15.3 On discovery of any defect in the Goods, the Customer must immediately notify the Company in accordance with clause 9 in writing of such defect. The Customer must not carry out any remedial work to the Goods that is alleged to be defective without first obtaining the written consent of the Company to do so.
15.4 The above warranty extends only to the Customer and to no other person.
15.5 The provisions of any act or law (including but not limited to the Competition and Consumer Act 2010) implying terms, conditions and warranties, or any other terms, conditions and warranties which might otherwise apply to or arise out of the Agreement in relation to the Goods are hereby expressly negatived and excluded to the full extent permitted by law.
15.6 The Customer expressly acknowledges and agrees that it has not relied on, and the Company is not liable for any advice given by the Company, its servants, agents, representatives or employees in relation to the suitability of the Goods for any purposes.
15.7 The Customer agrees that no warranty is provided by the Company in respect of Goods that have been modified after purchase.

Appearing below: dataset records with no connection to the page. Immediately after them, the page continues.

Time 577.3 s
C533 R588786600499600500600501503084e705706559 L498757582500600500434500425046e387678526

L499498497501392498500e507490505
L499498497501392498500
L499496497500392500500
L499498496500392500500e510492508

15.8 The Customer agrees that no warranty is provided by the Company in respect of faulty workmanship during the installation process.
15.9 The Customer must provide the Company with a reasonable opportunity to inspect the alleged defective product in the event of a warranty claim. The Customer is not to discard to destroy the Goods prior to the Company’s inspection of the Goods.
16.1 Particulars in leaflets, catalogues, drawings, brochures and other printed material are illustrations only, form no part of the Agreement between the Company and the Customer, and are not binding on the Company.
16.2 All technical documents such as drawings, illustrations, descriptions, etc.(including, without limitation, to the Manufacturer's Specifications, are the exclusive property of the Company. They must not be made available to third parties, or copied, duplicated or used to reproduce any part of the Goods.
The Company will not be liable for any breach of contract due to any matter or thing beyond the Company's control (including but not limited to transport stoppages, transport breakdown, shipwreck, fire, flood, earthquake, acts of God, strikes, lock-outs, work stoppages, wars, riots or civil commotion, intervention of public authority, explosion or accident.
No failure by the Company to insist on the strict performance of any of the terms in these Terms is a waiver of any right or remedy which the Company may have, and is not a waiver of any subsequent breach or default by the Customer.
Neither the Agreement nor any rights arising under the Agreement may be assigned by the Customer without the prior written consent of the Company which is at the Company's absolute discretion.
If any provision contained in these Terms is held by a court to be unlawful, invalid or unenforceable, the validity and enforceability of the remaining provisions are not affected.
The terms of contract between the parties are wholly contained in these Terms and any other writing signed by both parties. The Agreement is deemed to have been made at the Company's Premises in New South Wales and any cause of action is deemed to have arisen there.